Mayor's attack on proposed legal service move
THE Aboriginal Legal Service should rethink its proposal to move its regional office from Grafton to Coffs Harbour because figures it used to justify the move are wrong, says Clarence Valley mayor Jim Simmons.
Cr Simmons said the ALS figure of a Valley indigenous population of 990 were about 1700 short of the figure the council used.
"The council works from a figure of five per cent of the working population of the Valley as Aboriginal," he said.
Cr Simmons and deputy mayor Jason Kingsley met with ALS executives on Monday to discuss the proposed office move with staff.
He said the ALS stuck to its guns about the reasons for the move.

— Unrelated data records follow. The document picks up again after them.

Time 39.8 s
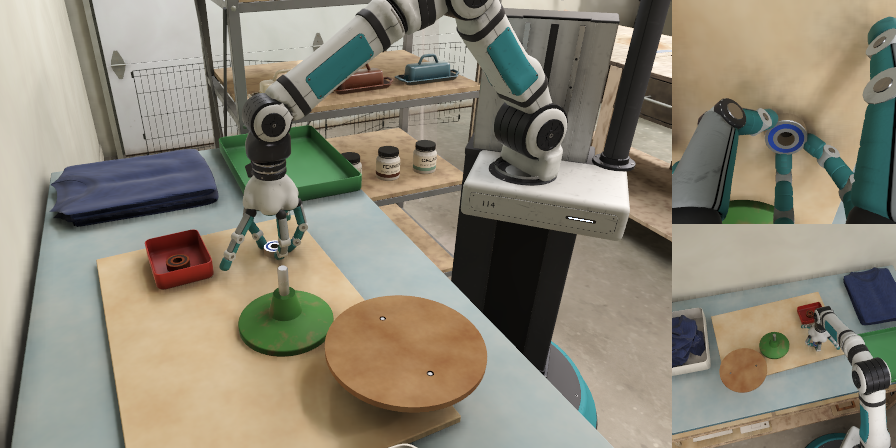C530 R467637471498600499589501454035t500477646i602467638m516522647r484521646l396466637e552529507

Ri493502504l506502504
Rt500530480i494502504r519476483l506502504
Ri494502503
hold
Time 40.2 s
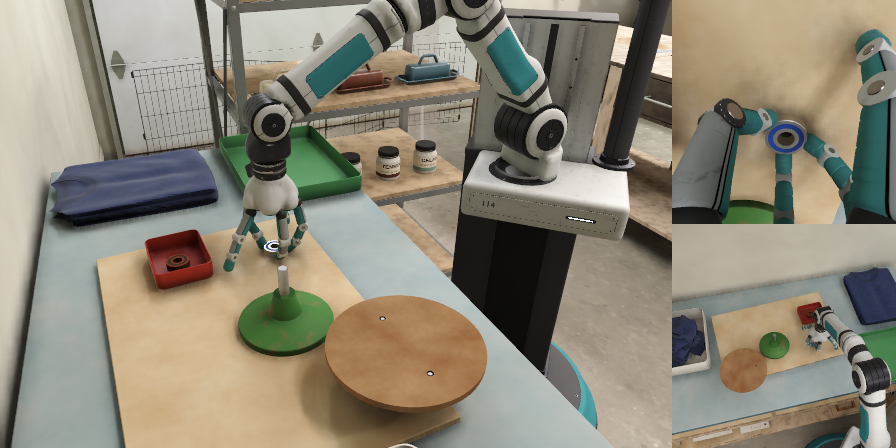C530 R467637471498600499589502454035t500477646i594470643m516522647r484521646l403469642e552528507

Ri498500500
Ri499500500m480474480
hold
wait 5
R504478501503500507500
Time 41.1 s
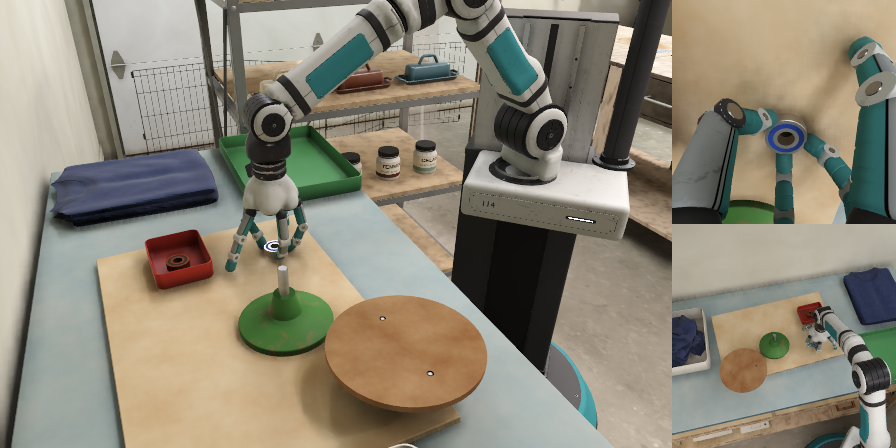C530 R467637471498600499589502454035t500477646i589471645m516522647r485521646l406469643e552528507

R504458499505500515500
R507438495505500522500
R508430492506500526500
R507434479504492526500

"They said they had taken their figures from the Australian Bureau of Statistics, but I'm not sure how old those figures were," he said.
"They were definitely taking notes and said they would bring up those issues at their next executive meeting."
Cr Simmons said the deputy mayor also had questions for the ALS about the transport difficulties facing Aboriginal clients of the ALS in outlying areas such as Baryulgil and Malabugilmah.
"I've authorised council general manager Ashley Lindsay to send the ALS an email seeking clarification on several points including the population figures and the transport issues," he said.
Cr Simmons said he would present a Mayoral Minute, expanding on that email, to the final Clarence Valley Council meeting of the year, next week, calling for ALS to review its proposal.
Acting CEO of the ALS, Janelle Clarke, said the move would go ahead based on the number of finalised cases involving Aboriginal people coming through Coffs Harbour Court. She said this number, plus the larger number of sitting days in Coffs Harbour, compared to Grafton, made it inevitable the service needed to move.